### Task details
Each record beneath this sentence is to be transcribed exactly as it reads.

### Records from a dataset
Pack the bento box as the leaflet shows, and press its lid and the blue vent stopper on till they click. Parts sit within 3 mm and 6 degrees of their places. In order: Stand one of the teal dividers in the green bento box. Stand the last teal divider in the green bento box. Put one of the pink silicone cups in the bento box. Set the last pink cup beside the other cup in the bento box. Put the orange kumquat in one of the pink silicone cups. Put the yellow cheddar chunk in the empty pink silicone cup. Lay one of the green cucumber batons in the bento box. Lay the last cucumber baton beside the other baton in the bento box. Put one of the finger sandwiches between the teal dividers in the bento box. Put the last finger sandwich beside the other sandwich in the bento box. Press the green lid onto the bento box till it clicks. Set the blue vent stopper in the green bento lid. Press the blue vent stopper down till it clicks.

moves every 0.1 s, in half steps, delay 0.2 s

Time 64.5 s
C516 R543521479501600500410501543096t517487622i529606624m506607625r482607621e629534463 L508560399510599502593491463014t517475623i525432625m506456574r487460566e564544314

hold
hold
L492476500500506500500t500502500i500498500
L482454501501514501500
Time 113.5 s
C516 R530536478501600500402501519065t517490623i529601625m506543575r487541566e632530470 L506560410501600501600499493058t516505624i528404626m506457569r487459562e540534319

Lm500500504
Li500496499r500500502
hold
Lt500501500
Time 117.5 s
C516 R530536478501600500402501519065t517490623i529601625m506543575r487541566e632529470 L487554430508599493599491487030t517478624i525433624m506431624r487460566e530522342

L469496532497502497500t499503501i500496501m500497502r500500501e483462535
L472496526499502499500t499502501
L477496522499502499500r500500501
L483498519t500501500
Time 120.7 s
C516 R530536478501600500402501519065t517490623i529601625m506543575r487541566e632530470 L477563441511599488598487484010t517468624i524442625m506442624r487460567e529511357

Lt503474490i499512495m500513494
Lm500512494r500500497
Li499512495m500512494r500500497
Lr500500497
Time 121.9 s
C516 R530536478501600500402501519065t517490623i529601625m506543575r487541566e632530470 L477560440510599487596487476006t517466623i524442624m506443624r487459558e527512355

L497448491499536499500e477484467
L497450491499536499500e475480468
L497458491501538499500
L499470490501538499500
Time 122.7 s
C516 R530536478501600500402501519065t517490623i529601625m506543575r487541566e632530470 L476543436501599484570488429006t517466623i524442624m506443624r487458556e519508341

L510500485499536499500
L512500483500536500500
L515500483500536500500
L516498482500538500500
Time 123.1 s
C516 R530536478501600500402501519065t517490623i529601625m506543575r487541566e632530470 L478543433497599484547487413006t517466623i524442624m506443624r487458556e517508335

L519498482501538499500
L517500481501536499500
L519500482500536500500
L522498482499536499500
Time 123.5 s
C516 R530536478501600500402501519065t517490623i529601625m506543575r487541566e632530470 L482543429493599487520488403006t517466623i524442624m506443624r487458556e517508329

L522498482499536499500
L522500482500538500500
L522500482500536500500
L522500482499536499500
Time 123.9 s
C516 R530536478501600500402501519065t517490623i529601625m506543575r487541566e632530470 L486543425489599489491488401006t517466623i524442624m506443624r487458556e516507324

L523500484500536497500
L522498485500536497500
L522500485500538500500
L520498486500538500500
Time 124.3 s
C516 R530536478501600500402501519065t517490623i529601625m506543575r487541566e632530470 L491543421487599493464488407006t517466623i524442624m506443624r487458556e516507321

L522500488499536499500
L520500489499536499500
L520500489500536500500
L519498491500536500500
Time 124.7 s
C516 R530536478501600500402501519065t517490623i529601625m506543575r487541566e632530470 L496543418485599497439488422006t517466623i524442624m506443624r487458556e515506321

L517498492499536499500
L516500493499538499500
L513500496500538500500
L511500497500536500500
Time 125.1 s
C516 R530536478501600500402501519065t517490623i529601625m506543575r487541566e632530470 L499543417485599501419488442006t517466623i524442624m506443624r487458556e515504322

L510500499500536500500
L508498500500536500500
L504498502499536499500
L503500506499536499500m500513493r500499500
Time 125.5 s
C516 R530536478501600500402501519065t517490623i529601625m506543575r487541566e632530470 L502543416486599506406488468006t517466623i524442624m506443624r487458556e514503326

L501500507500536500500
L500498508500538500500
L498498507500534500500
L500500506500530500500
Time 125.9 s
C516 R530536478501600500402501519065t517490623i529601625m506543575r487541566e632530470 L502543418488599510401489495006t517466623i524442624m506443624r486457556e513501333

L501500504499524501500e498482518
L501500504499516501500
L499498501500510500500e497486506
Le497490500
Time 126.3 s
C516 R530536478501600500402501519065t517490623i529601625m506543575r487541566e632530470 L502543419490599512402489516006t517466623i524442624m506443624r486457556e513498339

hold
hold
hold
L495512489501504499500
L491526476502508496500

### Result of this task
Pack the bento box as the leaflet shows, and press its lid and the blue vent stopper on till they click. Parts sit within 3 mm and 6 degrees of their places. In order: Stand one of the teal dividers in the green bento box. Stand the last teal divider in the green bento box. Put one of the pink silicone cups in the bento box. Set the last pink cup beside the other cup in the bento box. Put the orange kumquat in one of the pink silicone cups. Put the yellow cheddar chunk in the empty pink silicone cup. Lay one of the green cucumber batons in the bento box. Lay the last cucumber baton beside the other baton in the bento box. Put one of the finger sandwiches between the teal dividers in the bento box. Put the last finger sandwich beside the other sandwich in the bento box. Press the green lid onto the bento box till it clicks. Set the blue vent stopper in the green bento lid. Press the blue vent stopper down till it clicks.

moves every 0.1 s, in half steps, delay 0.2 s

Time 64.5 s
C516 R543521479501600500410501543096t517487622i529606624m506607625r482607621e629534463 L508560399510599502593491463014t517475623i525432625m506456574r487460566e564544314

hold
hold
L492476500500506500500t500502500i500498500
L482454501501514501500
Time 113.5 s
C516 R530536478501600500402501519065t517490623i529601625m506543575r487541566e632530470 L506560410501600501600499493058t516505624i528404626m506457569r487459562e540534319

Lm500500504
Li500496499r500500502
hold
Lt500501500
Time 117.5 s
C516 R530536478501600500402501519065t517490623i529601625m506543575r487541566e632529470 L487554430508599493599491487030t517478624i525433624m506431624r487460566e530522342

L469496532497502497500t499503501i500496501m500497502r500500501e483462535
L472496526499502499500t499502501
L477496522499502499500r500500501
L483498519t500501500
Time 120.7 s
C516 R530536478501600500402501519065t517490623i529601625m506543575r487541566e632530470 L477563441511599488598487484010t517468624i524442625m506442624r487460567e529511357

Lt503474490i499512495m500513494
Lm500512494r500500497
Li499512495m500512494r500500497
Lr500500497
Time 121.9 s
C516 R530536478501600500402501519065t517490623i529601625m506543575r487541566e632530470 L477560440510599487596487476006t517466623i524442624m506443624r487459558e527512355

L497448491499536499500e477484467
L497450491499536499500e475480468
L497458491501538499500
L499470490501538499500
Time 122.7 s
C516 R530536478501600500402501519065t517490623i529601625m506543575r487541566e632530470 L476543436501599484570488429006t517466623i524442624m506443624r487458556e519508341

L510500485499536499500
L512500483500536500500
L515500483500536500500
L516498482500538500500
Time 123.1 s
C516 R530536478501600500402501519065t517490623i529601625m506543575r487541566e632530470 L478543433497599484547487413006t517466623i524442624m506443624r487458556e517508335

L519498482501538499500
L517500481501536499500
L519500482500536500500
L522498482499536499500
Time 123.5 s
C516 R530536478501600500402501519065t517490623i529601625m506543575r487541566e632530470 L482543429493599487520488403006t517466623i524442624m506443624r487458556e517508329

L522498482499536499500
L522500482500538500500
L522500482500536500500
L522500482499536499500
Time 123.9 s
C516 R530536478501600500402501519065t517490623i529601625m506543575r487541566e632530470 L486543425489599489491488401006t517466623i524442624m506443624r487458556e516507324

L523500484500536497500
L522498485500536497500
L522500485500538500500
L520498486500538500500
Time 124.3 s
C516 R530536478501600500402501519065t517490623i529601625m506543575r487541566e632530470 L491543421487599493464488407006t517466623i524442624m506443624r487458556e516507321

L522500488499536499500
L520500489499536499500
L520500489500536500500
L519498491500536500500
Time 124.7 s
C516 R530536478501600500402501519065t517490623i529601625m506543575r487541566e632530470 L496543418485599497439488422006t517466623i524442624m506443624r487458556e515506321

L517498492499536499500
L516500493499538499500
L513500496500538500500
L511500497500536500500
Time 125.1 s
C516 R530536478501600500402501519065t517490623i529601625m506543575r487541566e632530470 L499543417485599501419488442006t517466623i524442624m506443624r487458556e515504322

L510500499500536500500
L508498500500536500500
L504498502499536499500
L503500506499536499500m500513493r500499500
Time 125.5 s
C516 R530536478501600500402501519065t517490623i529601625m506543575r487541566e632530470 L502543416486599506406488468006t517466623i524442624m506443624r487458556e514503326

L501500507500536500500
L500498508500538500500
L498498507500534500500
L500500506500530500500
Time 125.9 s
C516 R530536478501600500402501519065t517490623i529601625m506543575r487541566e632530470 L502543418488599510401489495006t517466623i524442624m506443624r486457556e513501333

L501500504499524501500e498482518
L501500504499516501500
L499498501500510500500e497486506
Le497490500
Time 126.3 s
C516 R530536478501600500402501519065t517490623i529601625m506543575r487541566e632530470 L502543419490599512402489516006t517466623i524442624m506443624r486457556e513498339

hold
hold
hold
L495512489501504499500
L491526476502508496500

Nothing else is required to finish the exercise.